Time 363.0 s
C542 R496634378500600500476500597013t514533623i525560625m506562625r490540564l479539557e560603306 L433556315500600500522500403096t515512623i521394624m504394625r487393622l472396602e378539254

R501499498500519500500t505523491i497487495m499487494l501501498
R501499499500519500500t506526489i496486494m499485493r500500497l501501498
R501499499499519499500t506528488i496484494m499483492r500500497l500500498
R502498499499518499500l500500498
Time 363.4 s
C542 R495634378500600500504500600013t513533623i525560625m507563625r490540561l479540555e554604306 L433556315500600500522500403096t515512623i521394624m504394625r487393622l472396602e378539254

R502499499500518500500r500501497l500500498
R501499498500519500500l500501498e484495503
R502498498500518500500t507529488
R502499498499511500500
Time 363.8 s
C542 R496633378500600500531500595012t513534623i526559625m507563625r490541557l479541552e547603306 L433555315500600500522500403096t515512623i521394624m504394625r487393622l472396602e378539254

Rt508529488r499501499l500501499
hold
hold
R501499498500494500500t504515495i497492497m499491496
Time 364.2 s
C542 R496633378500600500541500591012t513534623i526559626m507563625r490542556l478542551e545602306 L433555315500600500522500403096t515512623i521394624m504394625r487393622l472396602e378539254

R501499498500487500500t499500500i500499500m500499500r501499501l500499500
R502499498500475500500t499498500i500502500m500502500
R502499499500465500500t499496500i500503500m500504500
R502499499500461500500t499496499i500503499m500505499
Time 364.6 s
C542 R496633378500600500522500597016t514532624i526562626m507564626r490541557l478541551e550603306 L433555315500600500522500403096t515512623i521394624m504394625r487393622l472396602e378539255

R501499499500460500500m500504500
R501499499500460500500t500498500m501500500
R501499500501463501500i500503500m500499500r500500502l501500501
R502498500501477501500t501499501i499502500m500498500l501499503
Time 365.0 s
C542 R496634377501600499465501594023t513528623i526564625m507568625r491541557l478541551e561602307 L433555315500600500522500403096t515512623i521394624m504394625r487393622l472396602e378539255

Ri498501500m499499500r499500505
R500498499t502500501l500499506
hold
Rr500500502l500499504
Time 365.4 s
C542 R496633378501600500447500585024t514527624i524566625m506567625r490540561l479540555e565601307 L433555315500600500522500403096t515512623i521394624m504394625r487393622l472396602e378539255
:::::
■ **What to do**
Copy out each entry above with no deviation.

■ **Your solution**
Time 363.0 s
C542 R496634378500600500476500597013t514533623i525560625m506562625r490540564l479539557e560603306 L433556315500600500522500403096t515512623i521394624m504394625r487393622l472396602e378539254

R501499498500519500500t505523491i497487495m499487494l501501498
R501499499500519500500t506526489i496486494m499485493r500500497l501501498
R501499499499519499500t506528488i496484494m499483492r500500497l500500498
R502498499499518499500l500500498
Time 363.4 s
C542 R495634378500600500504500600013t513533623i525560625m507563625r490540561l479540555e554604306 L433556315500600500522500403096t515512623i521394624m504394625r487393622l472396602e378539254

R502499499500518500500r500501497l500500498
R501499498500519500500l500501498e484495503
R502498498500518500500t507529488
R502499498499511500500
Time 363.8 s
C542 R496633378500600500531500595012t513534623i526559625m507563625r490541557l479541552e547603306 L433555315500600500522500403096t515512623i521394624m504394625r487393622l472396602e378539254

Rt508529488r499501499l500501499
hold
hold
R501499498500494500500t504515495i497492497m499491496
Time 364.2 s
C542 R496633378500600500541500591012t513534623i526559626m507563625r490542556l478542551e545602306 L433555315500600500522500403096t515512623i521394624m504394625r487393622l472396602e378539254

R501499498500487500500t499500500i500499500m500499500r501499501l500499500
R502499498500475500500t499498500i500502500m500502500
R502499499500465500500t499496500i500503500m500504500
R502499499500461500500t499496499i500503499m500505499
Time 364.6 s
C542 R496633378500600500522500597016t514532624i526562626m507564626r490541557l478541551e550603306 L433555315500600500522500403096t515512623i521394624m504394625r487393622l472396602e378539255

R501499499500460500500m500504500
R501499499500460500500t500498500m501500500
R501499500501463501500i500503500m500499500r500500502l501500501
R502498500501477501500t501499501i499502500m500498500l501499503
Time 365.0 s
C542 R496634377501600499465501594023t513528623i526564625m507568625r491541557l478541551e561602307 L433555315500600500522500403096t515512623i521394624m504394625r487393622l472396602e378539255

Ri498501500m499499500r499500505
R500498499t502500501l500499506
hold
Rr500500502l500499504
Time 365.4 s
C542 R496633378501600500447500585024t514527624i524566625m506567625r490540561l479540555e565601307 L433555315500600500522500403096t515512623i521394624m504394625r487393622l472396602e378539255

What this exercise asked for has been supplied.